Download Print Version | Download XLSX

The overall rank could allow practitioners to further sample and/or (re-)weight the various branches according to the practical constraints of a specific application. Table 2 shows the overall ranks for the 20 best-performing selected branches for PGA, SA 0.2 and SA 1 s. As an example, if one decides to consider the models with an overall rank equal to 1 or 2 for all the spectral periods, only the first six should be selected.

4 Discussion and conclusions

We have introduced a new scoring strategy that may be used to rank and sample the multiple models/branches of a PSHA model. Scoring is inherently different from testing: the former term indicates approaches devoted to ranking and eventually weighting a set of competing models, whereas testing procedures aim at evaluating the absolute predictive accuracy of each model, indicating if its outcomes are or are not compatible with observations to a given significance level threshold. Therefore, testing can allow us to identify possibly wrong PSHA models, whereas scoring is aimed at comparing models according to a specific metric of interest.

For the sake of giving an example, we have scored and ranked alternative branches of the MPS19 seismic hazard model of Italy (Meletti et al., 2021) according to their fit with long-term macroseismic intensity data available in a large set of sites, with the scope of selecting the models/branches that minimize the difference between PSHA outcomes and macroseismic observations at these sites. To properly compare the performance of the different branches, a log-likelihood score has been assigned to each of them based on the comparison between numbers of expected and observed intensity data at each site for different shaking levels and spectral periods, not considering single return periods but the entire hazard curve.

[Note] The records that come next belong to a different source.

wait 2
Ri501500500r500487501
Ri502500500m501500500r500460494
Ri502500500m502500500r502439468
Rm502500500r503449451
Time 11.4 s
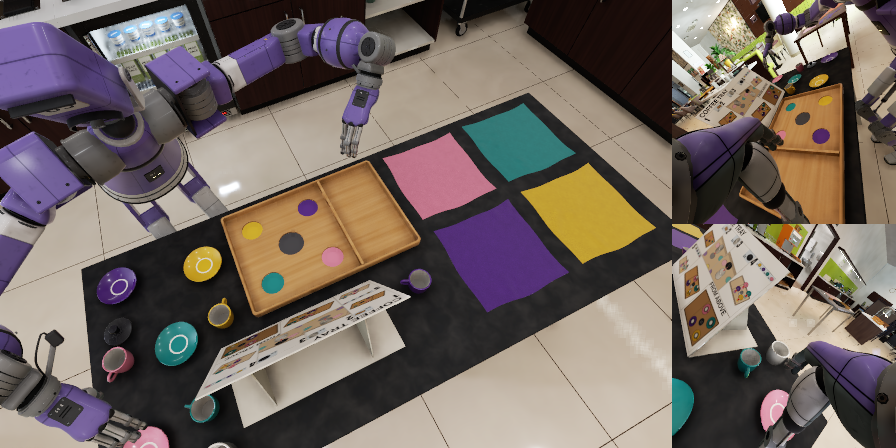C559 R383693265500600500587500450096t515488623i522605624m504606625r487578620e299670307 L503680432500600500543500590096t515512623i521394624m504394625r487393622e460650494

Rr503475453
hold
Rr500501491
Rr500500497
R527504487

In countries such as Italy, where the historical record is hundreds of years long, i.e., much longer than the instrumental one, and macroseismic information covers the whole territory (Locati et al., 2022), the use of macroseismic intensity observations for scoring PSHA models could be more suitable than accelerometric recordings for considering the effects of earthquakes with large magnitudes and long return periods.

Of course, comparing PSHA outcomes in terms of PGA or SA with macroseismic data requires caution due to the use of GMICEs, which are empirical conversion relationships characterized by large uncertainties to be taken into account. In fact, if one simply converts the ground motion value (e.g., PGA) resulting from a PSHA model into macroseismic intensity just using the average estimates and discarding associated variance, the comparison could be severely biased. In the scoring procedure presented here, this issue is solved through the convolution of the relevant probability distributions (i.e., hazard curves and GMICE), as proposed by D'Amico and Albarello (2008). Moreover, the procedure takes into account the peculiar nature of intensity values (discrete, ordinal, range-limited) and associated uncertainties (uncertain intensity values between adjacent integer degrees, completeness of site seismic history, etc.).

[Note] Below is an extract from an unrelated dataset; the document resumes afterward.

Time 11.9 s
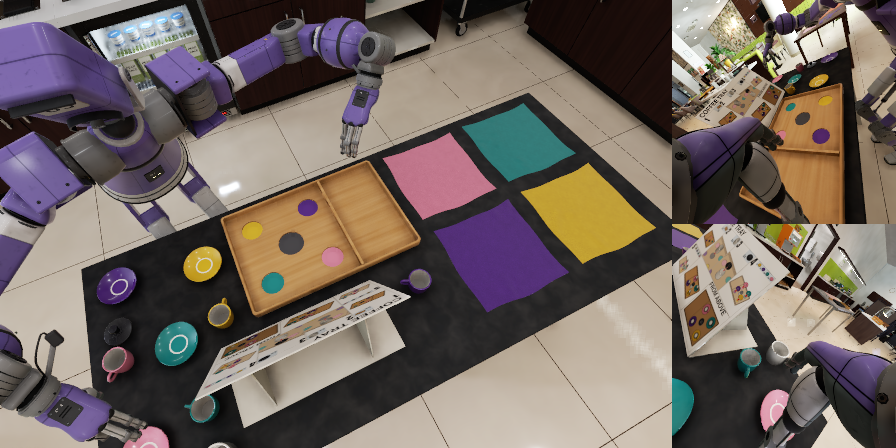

A further crucial issue related to using macroseismic intensity data for empirical scoring concerns the selection of sites where PSHA models' outputs can be compared with available observations. In fact, to have a representative set of localities to perform tests, selected sites have to guarantee a geographical coverage as dense and uniform as possible throughout the study area (for both high- and low-hazard regions) as well as a significant number of macroseismic data at each site, covering long time periods and a wide range of intensity values. This clearly limits the use of macroseismic data as observables to countries with long records of documentary information about the effects of past earthquakes at a sufficient number of sites (e.g., Fäh et al., 2011, for Switzerland; BRGM-EDF-IRSN/SisFrance, 2017, for France).

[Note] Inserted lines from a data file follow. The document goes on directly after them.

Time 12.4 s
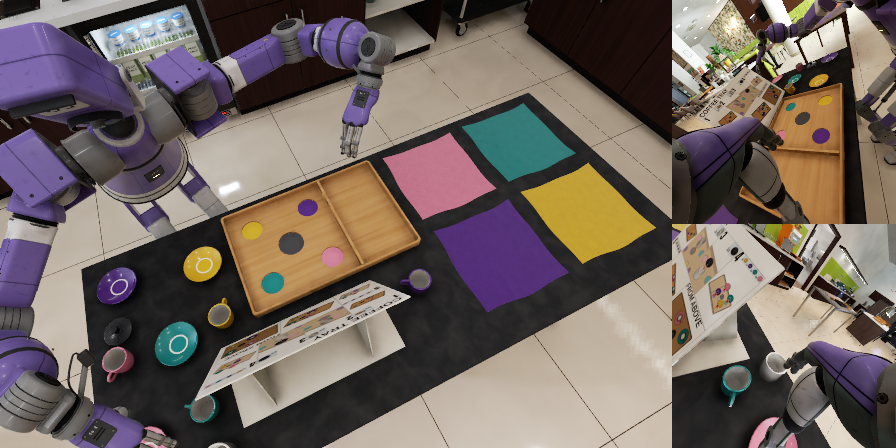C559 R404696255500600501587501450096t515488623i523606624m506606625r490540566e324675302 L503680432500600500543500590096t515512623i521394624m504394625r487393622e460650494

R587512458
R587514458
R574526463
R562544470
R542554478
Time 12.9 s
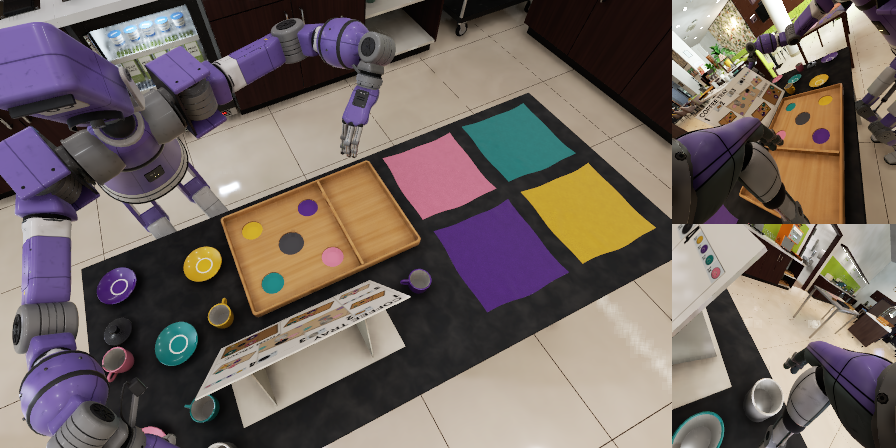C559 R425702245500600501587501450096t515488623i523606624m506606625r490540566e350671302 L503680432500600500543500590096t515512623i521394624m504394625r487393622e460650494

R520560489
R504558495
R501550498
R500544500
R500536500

The presented procedure can be applied to any kind of model and set of observational data, for instance to rank and select branches of a complex PSHA model to get one outcome that better satisfies specific stakeholders' needs. In this regard, it is important to remark that our approach is based on a rigorous and quantitative procedure, although the definition of the thresholds and ranks for selecting branches is a subjective choice that depends on specific considerations and aims.

Data availability

CPTI15 v1.5 is available at (Rovida et al., 2016), and DBMI15 v1.5 is available at (Locati et al., 2016).


The supplement related to this article is available online at:

Author contributions

All authors designed the scoring strategy and prepared the paper. VDA wrote the draft of the paper and contributed to the selection of the testing sites, the estimation of the expected intensities and the ranking of the models. FV computed the completeness periods, the number of observed and expected intensity data, and the LL values. AR performed the selection of the testing sites and contributed to the estimation of the completeness periods. WM proposed the scoring rule, and CM performed the ranking of the models.

Competing interests

The contact author has declared that none of the authors has any competing interests.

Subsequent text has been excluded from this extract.